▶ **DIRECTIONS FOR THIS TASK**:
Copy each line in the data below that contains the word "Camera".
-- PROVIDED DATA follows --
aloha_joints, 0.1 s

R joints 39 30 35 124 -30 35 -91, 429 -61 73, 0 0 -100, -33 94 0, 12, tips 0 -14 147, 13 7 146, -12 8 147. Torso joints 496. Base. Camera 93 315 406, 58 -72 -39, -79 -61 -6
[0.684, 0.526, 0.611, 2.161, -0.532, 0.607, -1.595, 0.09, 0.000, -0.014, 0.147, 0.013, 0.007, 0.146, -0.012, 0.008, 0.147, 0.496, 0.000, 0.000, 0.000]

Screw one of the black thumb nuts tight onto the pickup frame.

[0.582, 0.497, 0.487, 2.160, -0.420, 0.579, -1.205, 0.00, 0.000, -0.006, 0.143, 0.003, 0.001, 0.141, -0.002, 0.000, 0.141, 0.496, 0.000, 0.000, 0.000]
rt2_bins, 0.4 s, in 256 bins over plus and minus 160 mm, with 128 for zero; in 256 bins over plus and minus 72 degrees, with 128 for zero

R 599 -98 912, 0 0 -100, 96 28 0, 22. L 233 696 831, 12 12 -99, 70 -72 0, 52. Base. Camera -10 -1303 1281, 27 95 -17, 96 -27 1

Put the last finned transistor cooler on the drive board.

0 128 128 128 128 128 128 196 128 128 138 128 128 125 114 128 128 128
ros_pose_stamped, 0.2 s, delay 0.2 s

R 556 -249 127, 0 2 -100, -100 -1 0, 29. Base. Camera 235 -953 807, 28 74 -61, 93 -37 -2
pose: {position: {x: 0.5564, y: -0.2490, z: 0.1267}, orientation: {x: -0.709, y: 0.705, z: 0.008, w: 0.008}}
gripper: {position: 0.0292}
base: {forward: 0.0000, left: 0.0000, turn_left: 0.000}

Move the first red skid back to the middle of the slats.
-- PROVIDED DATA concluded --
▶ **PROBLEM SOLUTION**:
R joints 39 30 35 124 -30 35 -91, 429 -61 73, 0 0 -100, -33 94 0, 12, tips 0 -14 147, 13 7 146, -12 8 147. Torso joints 496. Base. Camera 93 315 406, 58 -72 -39, -79 -61 -6
R 599 -98 912, 0 0 -100, 96 28 0, 22. L 233 696 831, 12 12 -99, 70 -72 0, 52. Base. Camera -10 -1303 1281, 27 95 -17, 96 -27 1
R 556 -249 127, 0 2 -100, -100 -1 0, 29. Base. Camera 235 -953 807, 28 74 -61, 93 -37 -2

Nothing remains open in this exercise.